SPOKANE, Wash. - Built in 1917, the historic Post Street Bridge is due for an upgrade. The City of Spokane just recently award the progressive design build contract to a team made up of Kiewit Corp. and KPFF Consulting Engineers. Below is the city's article about the process and its effort to keep portions of the original design.
Just because we have to replace a 100-year-old bridge doesn't mean we can’t retain a piece of its historic character.
The design for the replacement of the Post Street Bridge in downtown Spokane includes plans to save the bridge’s notable concrete arches. The arches will be cleaned and sealed and incorporated into the new concrete bridge design. A rendering depicting the overall look of the bridge was released this week.
While the structure type has been determined, the City will need the help of citizens to make additional decisions about the bridge. Later this summer, citizens will be asked to provide feedback on surface amenities and treatments for the bridge. We’ll also talk to nearby property and business owners about things like construction scheduling and detours.

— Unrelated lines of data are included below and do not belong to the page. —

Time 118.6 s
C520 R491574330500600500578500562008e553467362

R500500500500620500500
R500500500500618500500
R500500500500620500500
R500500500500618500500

The City is using an alternative construction delivery method to replace the Post Street Bridge, called Progressive Design Build. The approach replaces the traditional design-bid-build process used for most government public works projects. The process allows the City to select a team based on qualifications and then participate actively in a step-by-step design process. The approach allows for greater flexibility to reach a design for a more affordable price.
Last month, the City award the progressive design build contract to a team made up of Kiewit Corp. and KPFF Consulting Engineers.
The 333-foot-long Post Street Bridge was built in 1917 and widened in 1937. It is a reinforced concrete open spandrel deck arch bridge. The bridge carries a critical 54-inch sewer line.